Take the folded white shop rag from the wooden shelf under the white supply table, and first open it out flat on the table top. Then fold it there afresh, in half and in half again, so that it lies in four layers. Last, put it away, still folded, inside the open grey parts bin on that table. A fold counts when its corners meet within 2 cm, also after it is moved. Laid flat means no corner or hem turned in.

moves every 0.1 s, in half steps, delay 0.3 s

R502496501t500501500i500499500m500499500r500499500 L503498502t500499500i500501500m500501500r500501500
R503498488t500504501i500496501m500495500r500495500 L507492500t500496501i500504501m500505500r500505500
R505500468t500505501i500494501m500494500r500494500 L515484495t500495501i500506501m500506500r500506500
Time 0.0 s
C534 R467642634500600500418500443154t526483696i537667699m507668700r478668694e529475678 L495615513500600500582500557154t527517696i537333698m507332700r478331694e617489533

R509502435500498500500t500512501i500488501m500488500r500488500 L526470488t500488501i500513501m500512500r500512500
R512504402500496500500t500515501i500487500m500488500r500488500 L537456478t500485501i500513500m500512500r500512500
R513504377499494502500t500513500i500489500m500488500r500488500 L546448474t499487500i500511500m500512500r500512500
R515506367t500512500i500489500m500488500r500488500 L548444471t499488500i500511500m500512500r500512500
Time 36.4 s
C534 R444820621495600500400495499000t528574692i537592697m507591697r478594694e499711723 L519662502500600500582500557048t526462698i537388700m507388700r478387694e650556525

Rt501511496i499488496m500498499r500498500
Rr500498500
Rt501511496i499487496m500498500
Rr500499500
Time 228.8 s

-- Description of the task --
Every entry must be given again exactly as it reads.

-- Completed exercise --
Take the folded white shop rag from the wooden shelf under the white supply table, and first open it out flat on the table top. Then fold it there afresh, in half and in half again, so that it lies in four layers. Last, put it away, still folded, inside the open grey parts bin on that table. A fold counts when its corners meet within 2 cm, also after it is moved. Laid flat means no corner or hem turned in.

moves every 0.1 s, in half steps, delay 0.3 s

R502496501t500501500i500499500m500499500r500499500 L503498502t500499500i500501500m500501500r500501500
R503498488t500504501i500496501m500495500r500495500 L507492500t500496501i500504501m500505500r500505500
R505500468t500505501i500494501m500494500r500494500 L515484495t500495501i500506501m500506500r500506500
Time 0.0 s
C534 R467642634500600500418500443154t526483696i537667699m507668700r478668694e529475678 L495615513500600500582500557154t527517696i537333698m507332700r478331694e617489533

R509502435500498500500t500512501i500488501m500488500r500488500 L526470488t500488501i500513501m500512500r500512500
R512504402500496500500t500515501i500487500m500488500r500488500 L537456478t500485501i500513500m500512500r500512500
R513504377499494502500t500513500i500489500m500488500r500488500 L546448474t499487500i500511500m500512500r500512500
R515506367t500512500i500489500m500488500r500488500 L548444471t499488500i500511500m500512500r500512500
Time 36.4 s
C534 R444820621495600500400495499000t528574692i537592697m507591697r478594694e499711723 L519662502500600500582500557048t526462698i537388700m507388700r478387694e650556525

Rt501511496i499488496m500498499r500498500
Rr500498500
Rt501511496i499487496m500498500
Rr500499500
Time 228.8 s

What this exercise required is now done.